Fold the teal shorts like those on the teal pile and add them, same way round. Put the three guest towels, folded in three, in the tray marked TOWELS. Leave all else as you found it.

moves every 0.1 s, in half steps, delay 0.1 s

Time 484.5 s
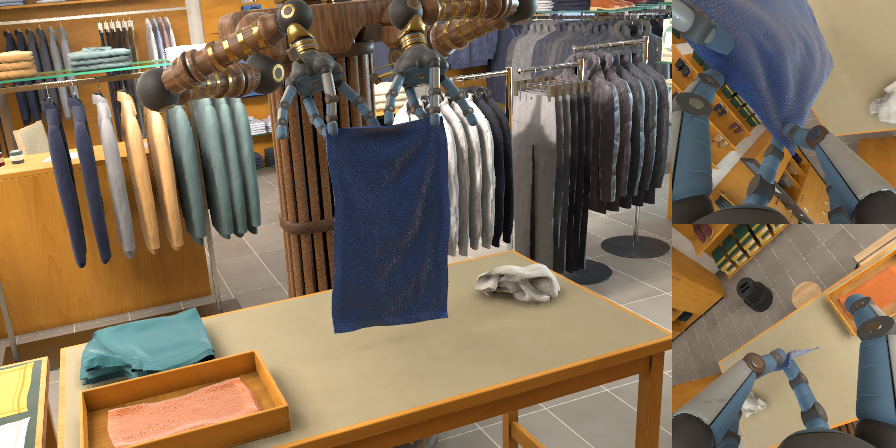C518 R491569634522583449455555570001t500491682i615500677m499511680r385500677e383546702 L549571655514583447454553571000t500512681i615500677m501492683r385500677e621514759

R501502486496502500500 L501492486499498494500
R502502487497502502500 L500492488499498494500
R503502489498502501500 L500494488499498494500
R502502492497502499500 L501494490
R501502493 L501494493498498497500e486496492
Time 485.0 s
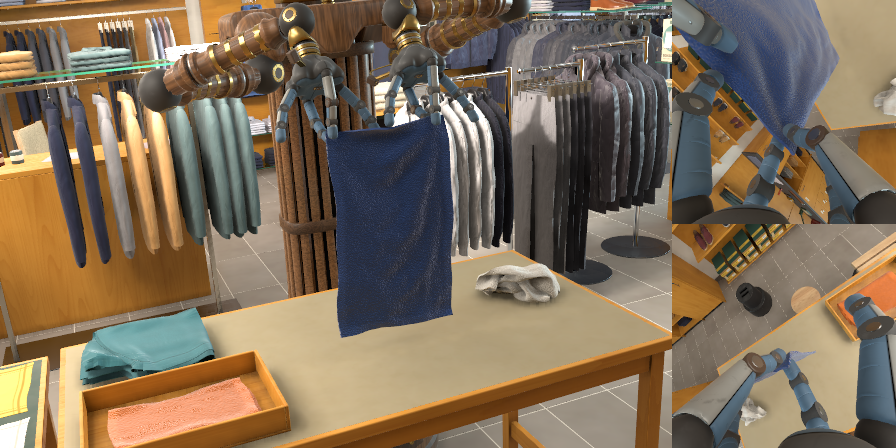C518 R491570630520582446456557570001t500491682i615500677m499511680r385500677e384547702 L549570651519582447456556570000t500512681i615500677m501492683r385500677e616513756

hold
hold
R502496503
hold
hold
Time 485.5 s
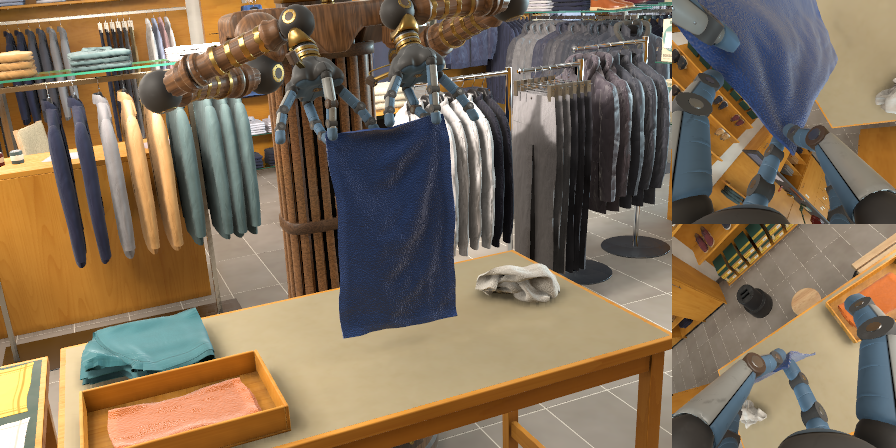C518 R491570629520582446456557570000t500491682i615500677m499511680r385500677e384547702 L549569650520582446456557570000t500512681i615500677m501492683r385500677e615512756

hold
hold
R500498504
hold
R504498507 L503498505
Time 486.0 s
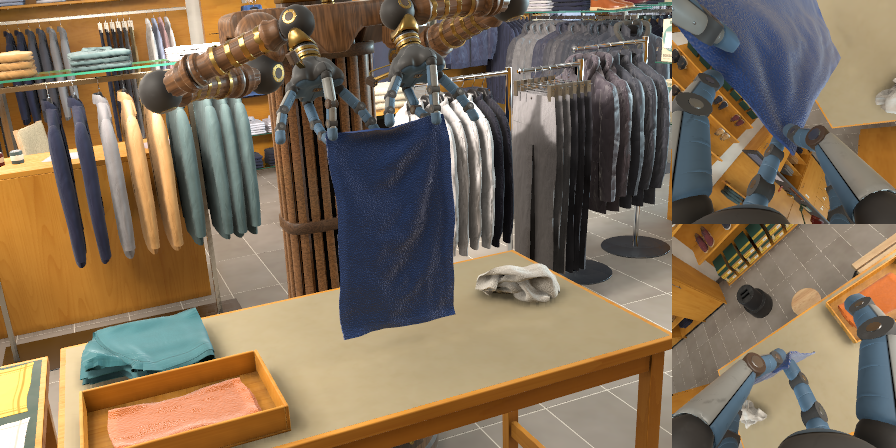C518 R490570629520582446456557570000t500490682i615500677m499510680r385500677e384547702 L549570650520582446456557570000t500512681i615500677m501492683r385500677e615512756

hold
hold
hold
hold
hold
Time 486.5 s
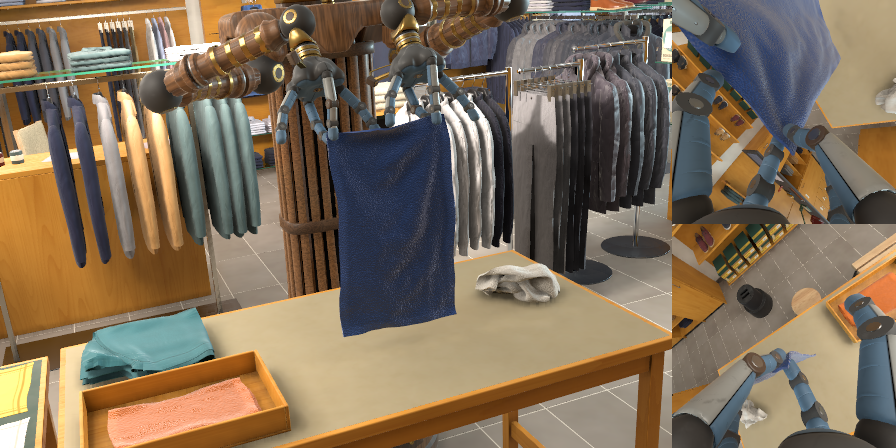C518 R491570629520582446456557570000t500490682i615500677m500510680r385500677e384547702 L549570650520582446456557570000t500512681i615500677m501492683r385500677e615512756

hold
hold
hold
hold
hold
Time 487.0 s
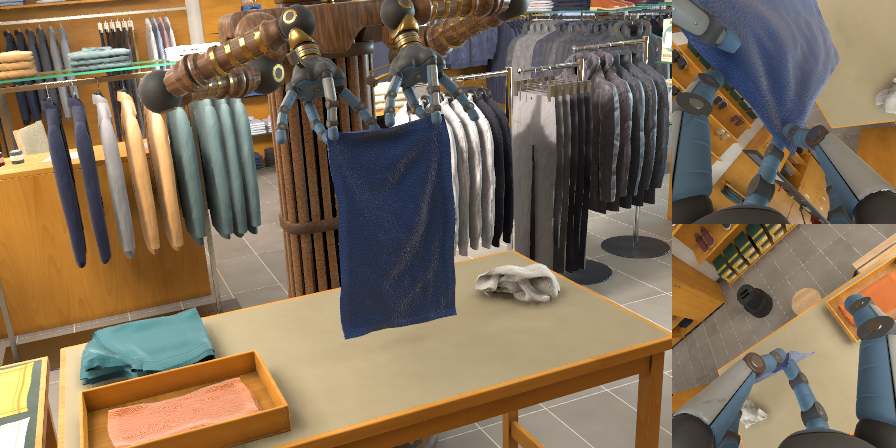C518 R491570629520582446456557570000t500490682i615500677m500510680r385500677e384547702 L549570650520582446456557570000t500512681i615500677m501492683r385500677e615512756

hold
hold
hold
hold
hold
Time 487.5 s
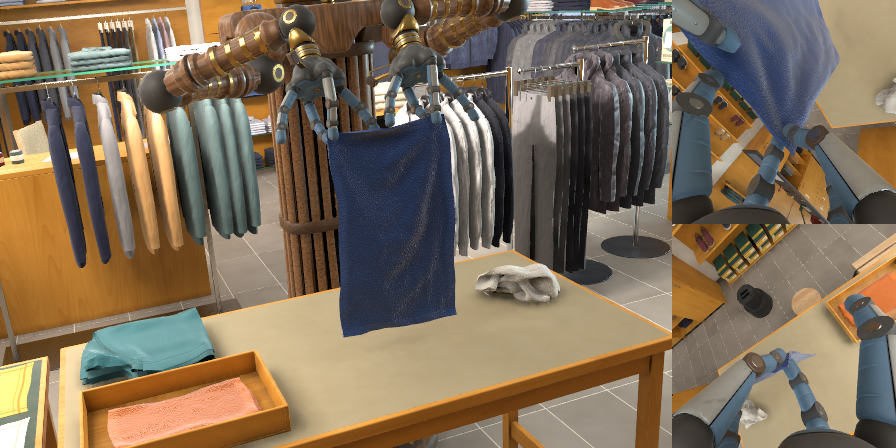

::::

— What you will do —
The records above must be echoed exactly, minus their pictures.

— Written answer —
Fold the teal shorts like those on the teal pile and add them, same way round. Put the three guest towels, folded in three, in the tray marked TOWELS. Leave all else as you found it.

moves every 0.1 s, in half steps, delay 0.1 s

Time 484.5 s
C518 R491569634522583449455555570001t500491682i615500677m499511680r385500677e383546702 L549571655514583447454553571000t500512681i615500677m501492683r385500677e621514759

R501502486496502500500 L501492486499498494500
R502502487497502502500 L500492488499498494500
R503502489498502501500 L500494488499498494500
R502502492497502499500 L501494490
R501502493 L501494493498498497500e486496492
Time 485.0 s
C518 R491570630520582446456557570001t500491682i615500677m499511680r385500677e384547702 L549570651519582447456556570000t500512681i615500677m501492683r385500677e616513756

hold
hold
R502496503
hold
hold
Time 485.5 s
C518 R491570629520582446456557570000t500491682i615500677m499511680r385500677e384547702 L549569650520582446456557570000t500512681i615500677m501492683r385500677e615512756

hold
hold
R500498504
hold
R504498507 L503498505
Time 486.0 s
C518 R490570629520582446456557570000t500490682i615500677m499510680r385500677e384547702 L549570650520582446456557570000t500512681i615500677m501492683r385500677e615512756

hold
hold
hold
hold
hold
Time 486.5 s
C518 R491570629520582446456557570000t500490682i615500677m500510680r385500677e384547702 L549570650520582446456557570000t500512681i615500677m501492683r385500677e615512756

hold
hold
hold
hold
hold
Time 487.0 s
C518 R491570629520582446456557570000t500490682i615500677m500510680r385500677e384547702 L549570650520582446456557570000t500512681i615500677m501492683r385500677e615512756

hold
hold
hold
hold
hold
Time 487.5 s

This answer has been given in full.